Leading the charge for nurses

Dunedin emergency department nurse Anne Daniels, the newly elected president of the New Zealand...
Dunedin emergency department nurse Anne Daniels, the newly elected president of the New Zealand Nurses Organisation. PHOTO: PETER MCINTOSH
Dunedin nurse Anne Daniels is the new president of the New Zealand Nurses Organisation, one of the country’s most high-profile and most fractured unions.

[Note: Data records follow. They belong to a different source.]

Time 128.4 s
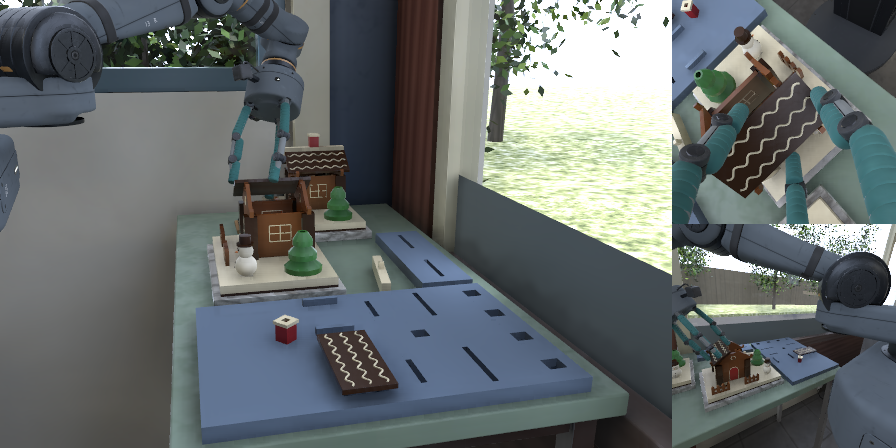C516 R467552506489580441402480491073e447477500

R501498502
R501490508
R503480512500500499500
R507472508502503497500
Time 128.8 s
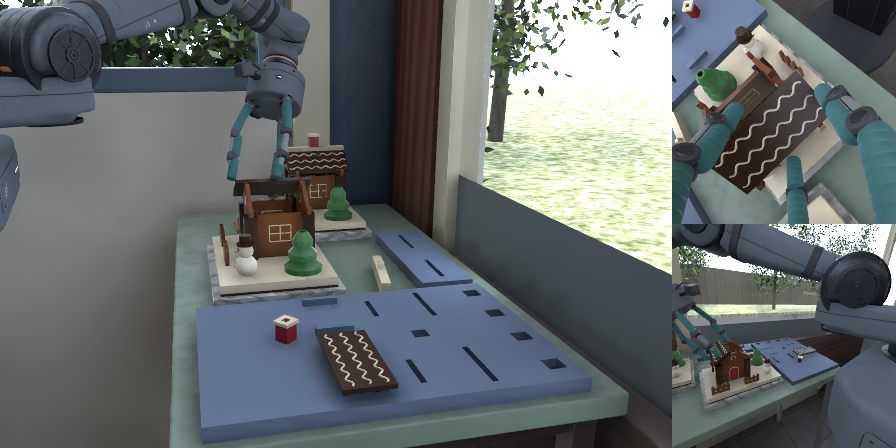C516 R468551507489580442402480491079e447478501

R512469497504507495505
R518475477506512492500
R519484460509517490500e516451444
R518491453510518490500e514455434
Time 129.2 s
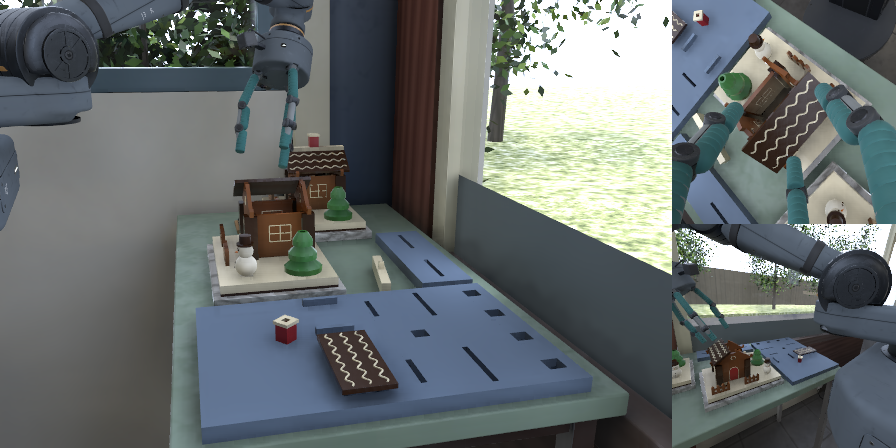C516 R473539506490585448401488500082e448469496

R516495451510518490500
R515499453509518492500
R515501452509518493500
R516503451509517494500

She talks to health reporter Mike Houlahan about the challenges of healing divisions in the NZNO and the challenges facing the nursing workforce.

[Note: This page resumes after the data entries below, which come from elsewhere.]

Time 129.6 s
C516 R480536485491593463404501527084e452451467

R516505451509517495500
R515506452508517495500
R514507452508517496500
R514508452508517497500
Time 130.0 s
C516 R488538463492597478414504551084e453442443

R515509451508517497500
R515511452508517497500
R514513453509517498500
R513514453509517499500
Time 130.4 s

AT the start of this year Anne Daniels was thinking about retirement: now she is about to take on one of the biggest jobs she has ever tackled.

The Dunedin emergency department nurse has just, by an overwhelming margin, been elected the president of the New Zealand Nurses Organisation, the union which represents more than 50,000 healthcare workers.

However, the fact that just over 4000 votes were cast alarmed Ms Daniels, even though it represented the largest presidential election turnout in years.

‘‘That tells me of the lack of engagement of members; I am a researcher by nature, and I want to know why our members are not getting involved, because it is so, so important that nurses have a voice.’’

The NZNO has been in turmoil in recent years, with numerous divisions and disputes in its upper echelons.

Ms Daniels, a veteran delegate who ran for the top job on a platform of the NZNO being a member-led organisation which supports and realises the hopes of nurses, now has to walk the talk.

‘‘It hasn’t been a happy place ... I think historically we haven’t seen ourselves as being in a place where we can create beneficial change for nurses, nursing, and our patients, and that culture of the NZNO being a union needs to change.’’

Patient welfare and a strong rejection of injustice are central to Ms Daniels’ nursing philosophy; it was why she hit the headlines a few months ago when, in her role as health and safety representative in the emergency department at Dunedin Hospital she lodged a provisional improvement notice (PIN), which called on the Southern District Health Board to introduce a range of patient and staff safety measures.

What could have been a confrontational exercise had proven to be anything but, Ms Daniels said.

‘‘I’m very much a collaborative person, when I served the PIN I requested a meeting of all the stakeholders in the same room, including the doctors’ union, because we needed to do this together.

‘‘I have found that management, including my direct boss, our director of nursing, and more recently the board, the CEO and the health and safety team, very supportive and open to listening to the issues and the solutions.’’

Ms Daniels served the PIN due to patient and staff safety concerns, worries which have been a key part of her speeches as a delegate at NZNO rallies.

The union, increasingly frustrated with the lack of progress on pay equity and safe staffing, went on strike for the first time in decades in 2018, and followed up with further industrial action earlier this year.

Nurses had intended to walk off the job again last month, the first in a series of planned strikes which were called off after the country suddenly moved to Covid-19 Alert Level 4.

Ms Daniels was well aware the contract dispute was unfinished business.

‘‘Nurses trust people. Those in authority have made promises to us for year after year after year and they have disappointed us,’’ she said.

‘‘We are not accepting what we are told any more, we are trusting in ourselves, and we are standing up for what we believe to be right.’’

There was a mandate for safe staffing and the Government and DHBs had to honour that commitment, Ms Daniels said, notwithstanding the well-understood issues health boards were having in recruiting nurses.

She also wanted to see actual consequences for health boards which failed to reach safe staffing targets.

‘‘We are frustrated more than anything else, and angry and hurt that we haven’t been heard.

‘‘We worry about our patients and we worry about what we can’t do for them because we have to care ration, which means that every day when I go to work I have to decide which person actually gets my care and which ones have to miss out or wait for long periods of time before they actually get any real care.

‘‘I spend my entire shift hoping that I don’t miss anybody who really should be looked at. We often say it’s the quiet patient we worry about the most because those are the ones that tend to go downhill very quickly and of course they don’t say anything — we love patients who yell and scream.’’

Ms Daniels trained as a cadet in Thames, but went back to school when already a qualified registered nurse to complete the new academic nursing papers, and then a master’s.

A convener and delegate leader at Thames, the pull of twin grandchildren brought her and her husband, also a nurse, to Dunedin.

‘‘We came down here for a year to help look after them and never left, we fell in love with Dunedin.’’

Ms Daniels intends to continue to work part-time as a nurse to keep her practising certificate, and to remain living in Dunedin.